Friday, February 3, 2012

Heterodox Economics

In a late December article, The Economist discussed the ways in which three non-mainstream schools of macroeconomic thought suggest handling economic crises.  The three schools were the Austrian school of economics, which counsels inhibition, seeing the short-term suffering as "an inevitable consequence of past excesses"; the neo-chartalist school, which advocates ever-increasing levels of stimulus financed by bonds, paying the bonds off by printing more paper money if necessary; and the "market monetarist" school, which suggests the central bank focus on making sure that the nominal Gross Domestic Product - as opposed to the "real" GDP, which accounts for inflation - grows at a constant rate, thereby keeping the bank's currencies and policies credible and predictable.

This last school of macroeconomics is particularly interesting in that it came about more or less by accident.  The idea was first espoused by Scott Sumner of Bentley University, in Waltham, Massachusetts, in his blog "The Money Illusion", started on the second of February, 2009.  One wouldn't expect a blog post by an unknown economist to induce relatively widespread change and discussion, but although Sumner was self-admittedly not a "natural blogger" his post gathered thoughtful comments and within a month was linked to and discussed by two well-known and respected blogs, from Tyler Cowen of George Mason University and Mr Paul Krugman.  From there, the theories presented by Sumner's blogpost attracted a number of other economists who had similar ideas, many of whom hadn't realized there were others who shared their thoughts.  The name of the movement, "Market Monetarism", was, itself, born from the blogosphere.

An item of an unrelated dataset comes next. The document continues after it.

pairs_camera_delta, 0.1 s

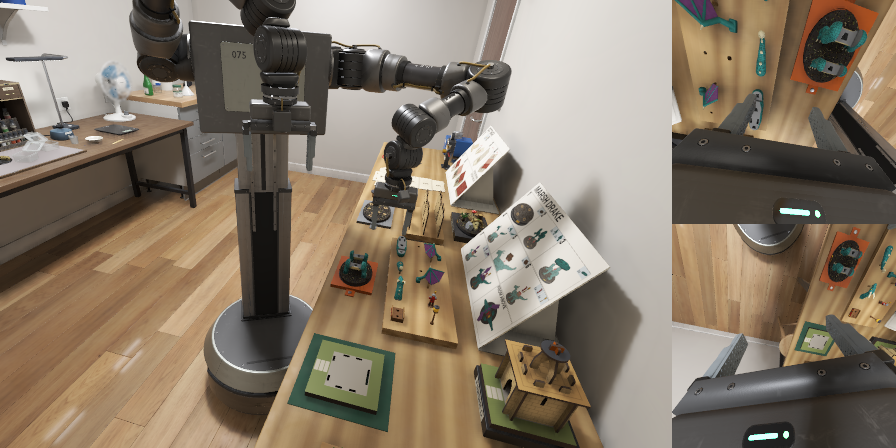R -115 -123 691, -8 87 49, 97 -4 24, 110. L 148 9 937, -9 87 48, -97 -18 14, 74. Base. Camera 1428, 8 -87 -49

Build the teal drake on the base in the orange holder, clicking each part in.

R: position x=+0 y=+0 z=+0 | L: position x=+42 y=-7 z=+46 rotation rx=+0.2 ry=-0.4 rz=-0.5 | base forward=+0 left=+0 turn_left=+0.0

It's an interesting example of the power of networks in action; the school of thought would have taken far longer to come about through traditional methods of exchanging ideas if it ever did at all.  It's a fascinating demonstration of both the blogosphere's power to allow even relative unknowns to have their voices heard and given honest, serious thought, and the dramatic effects incoming links from highly central nodes have upon previously isolated pages.